Thank you, Matter.

It’s six o’clock on a Friday morning in June. No, I’m not blissfully catching up on rest ahead of a homework-filled weekend in Chapel Hill. Instead, I find myself coordinating coffee deliveries, finalizing space setup, and extinguishing every small fire in sight before entrepreneurs arrive. Months of mindful planning are reaching their zenith — Matter Eight Demo Day.

Me smiling to mask my Demo Day exhaustion

My name is Matt and for the past nine weeks I’ve been a Program Intern at Matter. That means I observed firsthand the grueling efforts Matter Eight entrepreneurs invested to prepare for demo day.
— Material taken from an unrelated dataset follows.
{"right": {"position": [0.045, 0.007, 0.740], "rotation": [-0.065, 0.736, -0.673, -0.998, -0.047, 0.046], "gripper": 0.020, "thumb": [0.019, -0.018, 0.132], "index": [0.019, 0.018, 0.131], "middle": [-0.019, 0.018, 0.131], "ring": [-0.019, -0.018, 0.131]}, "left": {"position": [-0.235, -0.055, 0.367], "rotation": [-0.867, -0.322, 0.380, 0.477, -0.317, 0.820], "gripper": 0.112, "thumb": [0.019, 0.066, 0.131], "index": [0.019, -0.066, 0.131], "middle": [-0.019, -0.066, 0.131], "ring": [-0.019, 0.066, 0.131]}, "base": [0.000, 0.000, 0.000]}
Beginning with Design Review 3 the week I joined Matter, and continuing through speaker series, office hours, and feedback sessions, I witnessed the core of Matter’s approach: to be on the cutting edge of design thinking, entrepreneurship, and media.

Before officially starting at Matter, I had only an abstract conception of what it means to be a mission-driven for-profit organization. The notion didn’t quite jive with the world I encountered previously. I currently serve as the President of the Board of Directors for the Daily Tar Heel, one of the oldest and most respected college media organizations in the country. Perhaps because of my experience in a nonprofit organization, my mind associates the words ‘mission-driven’ with nonprofits or poorly performing companies, stumbling to reconcile its mission with its margins. I was a skeptic. Fortunately, nine weeks of learning, doing, observing, and failing convinced me that thriving mission-driven companies like Matter not only exist, they are essential to economic and societal health.

Corey Ford, Matter’s Managing Director, put it best when he said this:

“We believe you can do good and do well. In fact, in this climate, we believe that if you don’t start by doing good, you will not do well.”
Corey Ford introducing Matter Eight teams at Demo Day in San Francisco

My summer also taught me that Matter’s staff actively practices the design thinking principles they preach — and they really do work. We regularly engage in ideation, feedback, empathy, prototyping, failing forward, and everything in between. And although the process didn’t feel natural at first (like I said, I was skeptic), I now can’t imagine work and innovation happening any other way. I believe that human-centered design is the most efficient and reliable way to build products for human use. Otherwise, you’re just throwing dull imaginary darts at a dartboard of faceless imaginary users. You’re designing specifically for yourself. Or worse yet, you’re trying to design for everyone.

Back to that caffeine-fueled June morning. If you were in the room on demo day, you certainly experienced, as I did, what Matter is all about. Matter invests in early stage media startups that are working to build a more informed, empathetic, and inclusive society. Each founder that presented is dedicated to at least one of those goals.

On Demo Day, the first entrepreneur began her pitch directly after Corey’s introduction. Hebah Fisher is the founder and CEO of Kerning Cultures, a podcast dedicated to storytelling in the Middle East. For people living outside of the region, Kerning Cultures aims to upend stereotypes perpetuated by media portrayals of Middle Eastern and North African politics. For Middle Eastern listeners, Kerning Cultures tells stories that people can see themselves in. The stories that Hebah and her team tell inform audiences, construct empathy, and include voices that aren’t represented in traditional Middle Eastern media outlets.

Hebah Fisher presenting at Matter Eight Demo Day in San Francisco

The twelve Matter Eight teams have little in common beyond this: they are building a more informed, empathetic, and inclusive society. Every pitch after Hebah’s shared these themes.

Sadly, my time at Matter is quickly coming to a close this week. I’m incredibly grateful for the opportunity to intern at Matter, an environment that is lively, interesting, and ever changing. Matter has the perfect blend of expertise, entrepreneurial spirit, and whimsy. On my first day I was told to embrace any task, big or small. That’s exactly what happens here each day.

My departure from Matter is bittersweet. It’s bitter in the sense that I no longer get the chance to work alongside the amazing, passionate Matter community every day. But I do get to carry my experiences back to UNC and the Daily Tar Heel for my senior year. In a futile attempt to summarize all that I’ve learned during my time here, I’m left with this: Do good, do well, and always stick to your values.